Ultrasonic Algae Control – Best Practices For 2012

After six or seven years of using ultrasound technology in ponds, we’ve discovered several things that can improve performance.  These simple steps have literally made the difference between success and failure in terms of algae control.  Watch the video below to learn more.

 

 

Ultrasound works to control algae by creating a targeted, resonating vibration in the cells of the plant. Over time these vibrations help to degrade or damage the cell wall and the algae becomes disabled or damaged enough to die off. This all sounds really sci-fi until you look at the results under a microscope or better still, see the reduction in algae in a pond first hand. In a word, it’s amazing technology.

But it’s not perfect.

Ultrasonic algae control works around 70 to 75% of the time.  And it does work on most algae types, but certainly not all of them.  Due to the cellular structure of certain algae, such as Oscillitoria or Pediastrum, it just can’t damage them enough to kill them.

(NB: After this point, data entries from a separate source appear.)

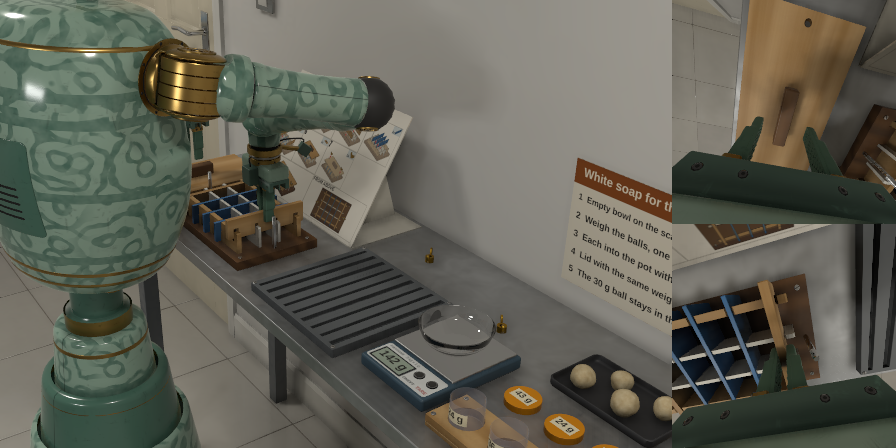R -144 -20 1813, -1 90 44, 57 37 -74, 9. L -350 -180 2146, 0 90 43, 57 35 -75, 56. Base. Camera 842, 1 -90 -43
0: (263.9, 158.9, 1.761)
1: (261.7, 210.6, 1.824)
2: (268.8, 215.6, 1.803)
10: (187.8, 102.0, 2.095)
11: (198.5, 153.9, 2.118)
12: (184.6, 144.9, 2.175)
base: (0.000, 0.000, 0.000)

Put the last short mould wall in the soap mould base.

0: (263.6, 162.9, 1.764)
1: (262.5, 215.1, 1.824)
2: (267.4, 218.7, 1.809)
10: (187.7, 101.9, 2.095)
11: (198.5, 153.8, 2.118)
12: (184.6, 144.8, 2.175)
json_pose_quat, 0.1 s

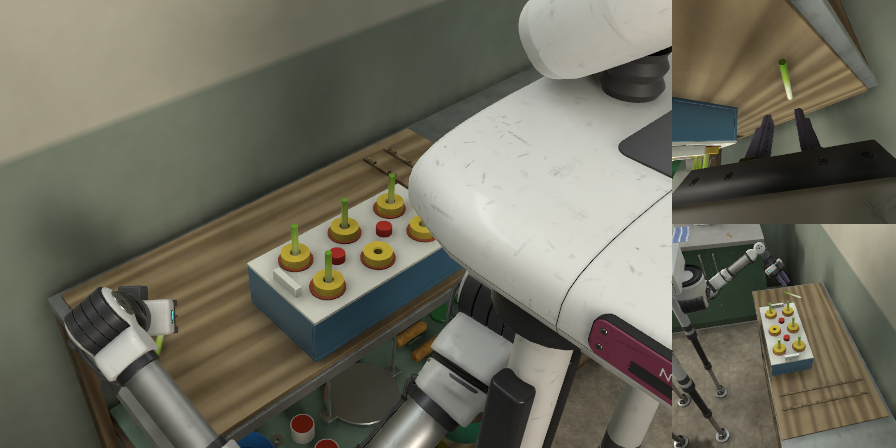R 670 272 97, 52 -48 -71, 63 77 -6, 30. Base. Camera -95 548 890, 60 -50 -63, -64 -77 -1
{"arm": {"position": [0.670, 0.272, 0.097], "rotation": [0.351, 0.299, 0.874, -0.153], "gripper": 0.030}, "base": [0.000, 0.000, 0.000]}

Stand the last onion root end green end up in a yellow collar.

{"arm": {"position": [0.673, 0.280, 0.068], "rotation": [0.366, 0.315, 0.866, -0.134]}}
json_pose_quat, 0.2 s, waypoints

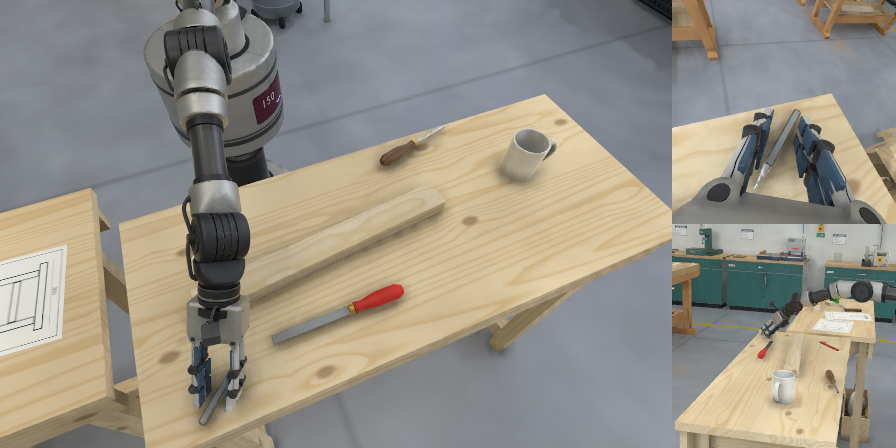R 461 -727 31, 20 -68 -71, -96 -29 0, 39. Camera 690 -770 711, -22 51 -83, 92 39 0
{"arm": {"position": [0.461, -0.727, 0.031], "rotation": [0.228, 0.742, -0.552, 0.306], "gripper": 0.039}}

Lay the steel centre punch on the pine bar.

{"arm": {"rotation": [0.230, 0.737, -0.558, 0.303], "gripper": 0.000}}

So how do you decide if ultrasound is right for your situation?

As I mention  in the video, there may be some tell-tale signs that may help if you watch the algae.  For green water types that get denser or greener during the day and lighten up or even go away at dusk or dawn, then ultrasound may help by disabling the air bladder that these algae use to move up and down in the water.  They come up during the day for photosynthesis, but if they can’t rise to the surface they’ll simply die off at the bottom.  These particular algae respond best in waters that are not so shallow.  Six to eight feet of depth or more should provide enough to keep them at bay on the bottom after the ultrasound has damaged them.  In shallower waters they still sink, but can hang on for longer periods of time since sunlight penetrates deep enough into the water.

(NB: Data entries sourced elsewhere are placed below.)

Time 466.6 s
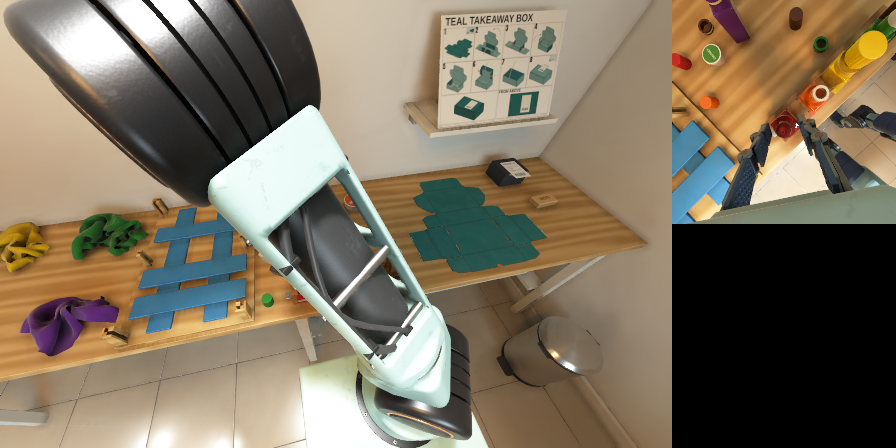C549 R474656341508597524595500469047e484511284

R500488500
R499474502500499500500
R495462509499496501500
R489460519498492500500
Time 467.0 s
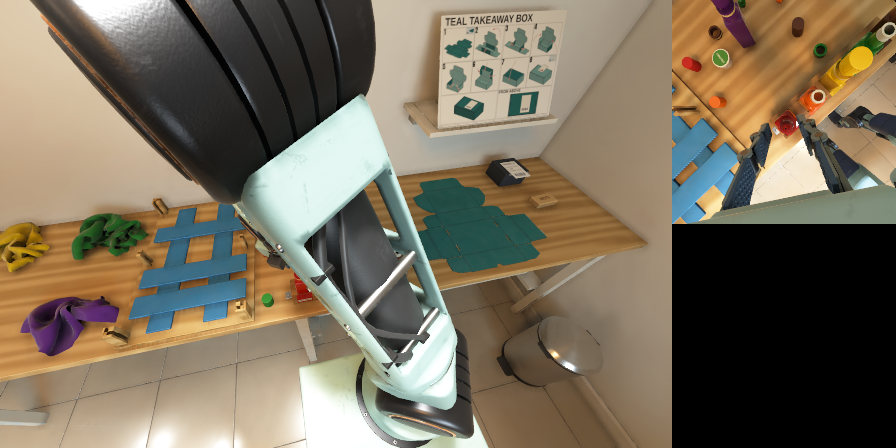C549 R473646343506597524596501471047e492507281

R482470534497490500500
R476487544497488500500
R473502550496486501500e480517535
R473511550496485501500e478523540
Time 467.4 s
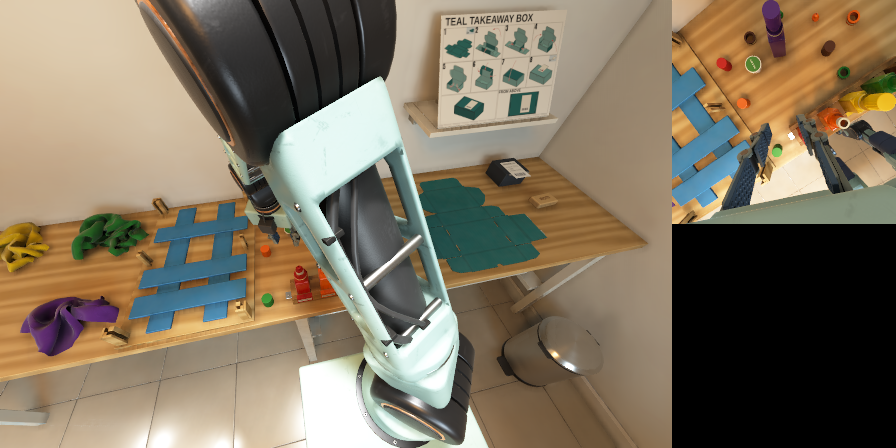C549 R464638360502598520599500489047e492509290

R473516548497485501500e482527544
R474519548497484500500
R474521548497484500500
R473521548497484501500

For most algae cases though we’ll have two things we can do to check on ultrasound’s effectiveness. 

The first is a microscopic evaluation of the algae.  This may tell us if an algae type that can’t be controlled is present, and if it is, we can assume ultrasound won’t help that much. 

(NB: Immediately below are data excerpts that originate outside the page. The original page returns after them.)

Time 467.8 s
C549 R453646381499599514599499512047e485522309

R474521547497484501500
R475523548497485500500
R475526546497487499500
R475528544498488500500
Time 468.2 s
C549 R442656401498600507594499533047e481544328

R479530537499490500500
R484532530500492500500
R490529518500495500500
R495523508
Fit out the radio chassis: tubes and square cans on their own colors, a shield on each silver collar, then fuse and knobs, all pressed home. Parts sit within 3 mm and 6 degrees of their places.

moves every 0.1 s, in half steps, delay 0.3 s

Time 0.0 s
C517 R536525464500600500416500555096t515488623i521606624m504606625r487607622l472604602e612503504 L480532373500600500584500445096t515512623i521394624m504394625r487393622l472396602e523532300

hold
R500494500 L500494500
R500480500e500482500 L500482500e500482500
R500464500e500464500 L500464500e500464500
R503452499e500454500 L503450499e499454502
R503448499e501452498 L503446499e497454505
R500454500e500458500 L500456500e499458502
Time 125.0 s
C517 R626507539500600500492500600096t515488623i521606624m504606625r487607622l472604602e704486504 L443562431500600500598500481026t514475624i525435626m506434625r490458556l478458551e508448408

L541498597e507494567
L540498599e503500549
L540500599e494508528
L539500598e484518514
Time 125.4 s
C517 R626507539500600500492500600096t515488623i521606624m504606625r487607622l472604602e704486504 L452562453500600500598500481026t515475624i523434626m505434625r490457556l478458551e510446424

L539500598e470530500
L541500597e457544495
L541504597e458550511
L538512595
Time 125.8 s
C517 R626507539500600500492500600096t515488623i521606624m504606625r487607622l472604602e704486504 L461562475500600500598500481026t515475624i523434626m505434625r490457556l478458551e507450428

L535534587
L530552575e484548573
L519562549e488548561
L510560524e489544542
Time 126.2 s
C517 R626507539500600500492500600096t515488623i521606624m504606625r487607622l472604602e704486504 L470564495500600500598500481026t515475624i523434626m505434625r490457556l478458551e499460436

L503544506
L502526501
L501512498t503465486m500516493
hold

The second, and most effective option (with 100% accuracy) is a short term trial period where an ultrasound system is actually placed in the pond for 60 days and the performance is evaluated.  It’s about the only way to know for sure if a system will work well or not. 

Due to this fact, at the beginning of 2012 we started a full scale trial / rental program for ultrasounds and it’s helped pond owners determine, without a lot of risk or investment whether the technology will fit their needs.